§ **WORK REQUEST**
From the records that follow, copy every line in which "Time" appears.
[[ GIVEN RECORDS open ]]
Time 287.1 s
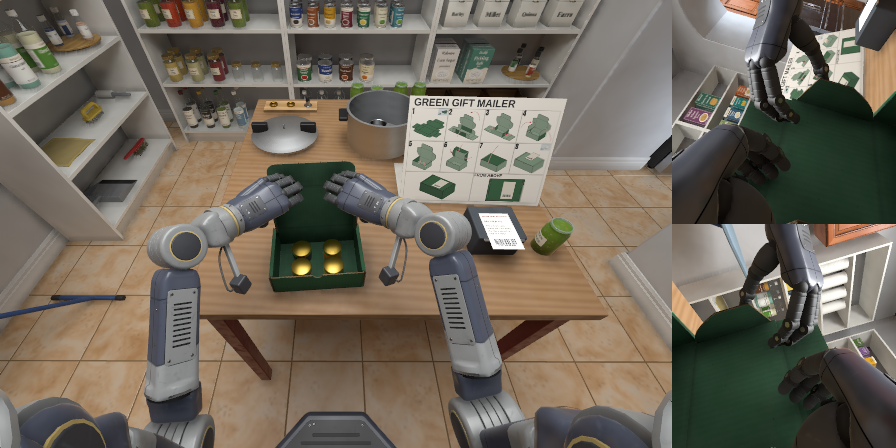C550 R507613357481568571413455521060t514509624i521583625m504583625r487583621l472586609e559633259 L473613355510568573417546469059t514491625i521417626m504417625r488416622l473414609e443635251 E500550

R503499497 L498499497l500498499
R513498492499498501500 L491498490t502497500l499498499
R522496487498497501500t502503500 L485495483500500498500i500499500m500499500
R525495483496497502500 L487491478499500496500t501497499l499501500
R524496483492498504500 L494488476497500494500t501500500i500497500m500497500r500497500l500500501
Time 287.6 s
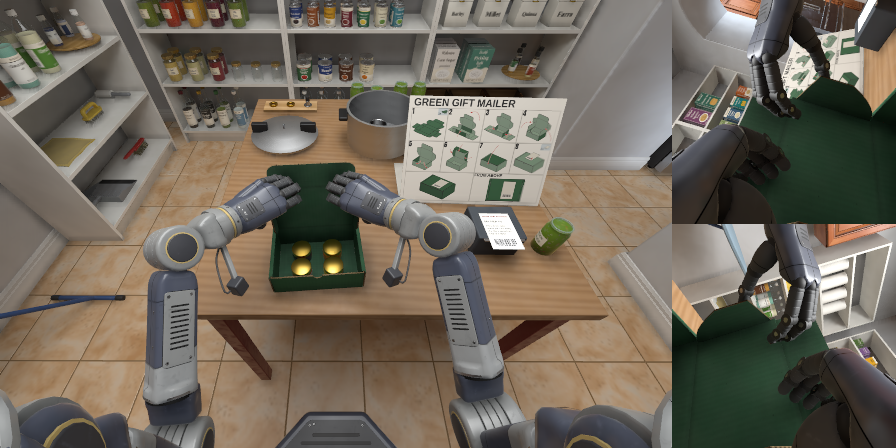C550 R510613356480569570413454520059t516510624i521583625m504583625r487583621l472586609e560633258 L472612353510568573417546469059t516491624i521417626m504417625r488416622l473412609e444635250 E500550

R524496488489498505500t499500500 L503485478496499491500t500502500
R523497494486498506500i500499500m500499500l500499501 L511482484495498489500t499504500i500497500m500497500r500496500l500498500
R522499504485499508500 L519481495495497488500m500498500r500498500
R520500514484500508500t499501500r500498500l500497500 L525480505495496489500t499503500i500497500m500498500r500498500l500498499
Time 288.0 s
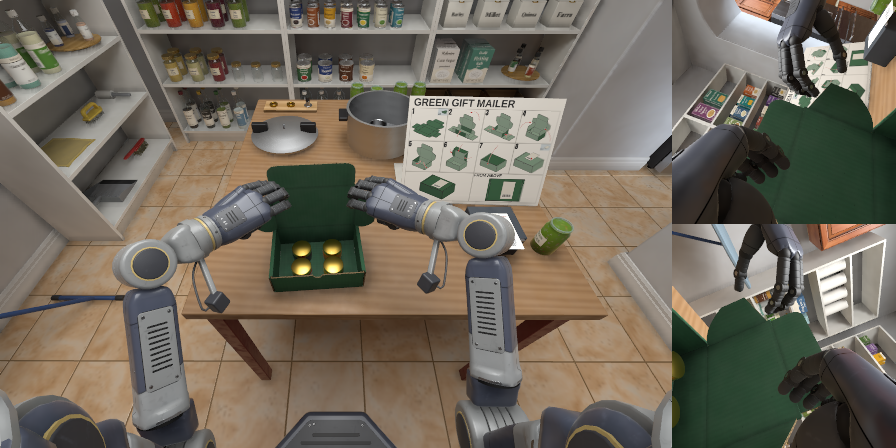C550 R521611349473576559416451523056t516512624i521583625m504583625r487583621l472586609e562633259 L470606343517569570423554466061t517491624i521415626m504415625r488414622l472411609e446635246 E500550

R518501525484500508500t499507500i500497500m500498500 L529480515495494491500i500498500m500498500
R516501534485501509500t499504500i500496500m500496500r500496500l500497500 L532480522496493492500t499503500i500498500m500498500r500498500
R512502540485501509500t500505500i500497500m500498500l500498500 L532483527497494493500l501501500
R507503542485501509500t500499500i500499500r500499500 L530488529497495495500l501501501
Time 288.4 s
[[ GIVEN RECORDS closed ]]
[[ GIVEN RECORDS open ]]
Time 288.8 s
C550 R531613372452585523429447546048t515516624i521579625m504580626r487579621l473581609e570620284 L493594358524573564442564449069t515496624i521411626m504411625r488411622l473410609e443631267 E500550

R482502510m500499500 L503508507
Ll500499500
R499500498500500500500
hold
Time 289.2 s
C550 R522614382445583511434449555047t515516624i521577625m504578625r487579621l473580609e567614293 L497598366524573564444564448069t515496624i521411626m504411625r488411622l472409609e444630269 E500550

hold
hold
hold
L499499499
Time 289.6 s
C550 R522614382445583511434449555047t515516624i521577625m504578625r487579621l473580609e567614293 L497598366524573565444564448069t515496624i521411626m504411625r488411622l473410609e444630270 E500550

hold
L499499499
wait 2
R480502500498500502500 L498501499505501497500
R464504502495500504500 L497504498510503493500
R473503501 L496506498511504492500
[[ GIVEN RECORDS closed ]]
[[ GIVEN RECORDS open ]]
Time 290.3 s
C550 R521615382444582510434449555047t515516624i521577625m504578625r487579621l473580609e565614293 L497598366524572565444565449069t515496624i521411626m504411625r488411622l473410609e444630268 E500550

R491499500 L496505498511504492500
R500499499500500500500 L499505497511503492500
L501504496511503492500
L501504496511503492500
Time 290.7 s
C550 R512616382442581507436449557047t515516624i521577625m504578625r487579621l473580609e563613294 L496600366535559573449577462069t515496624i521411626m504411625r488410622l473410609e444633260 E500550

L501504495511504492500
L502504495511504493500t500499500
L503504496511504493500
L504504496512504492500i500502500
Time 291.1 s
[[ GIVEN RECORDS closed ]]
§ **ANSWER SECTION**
Time 287.1 s
Time 287.6 s
Time 288.0 s
Time 288.4 s
Time 288.8 s
Time 289.2 s
Time 289.6 s
Time 290.3 s
Time 290.7 s
Time 291.1 s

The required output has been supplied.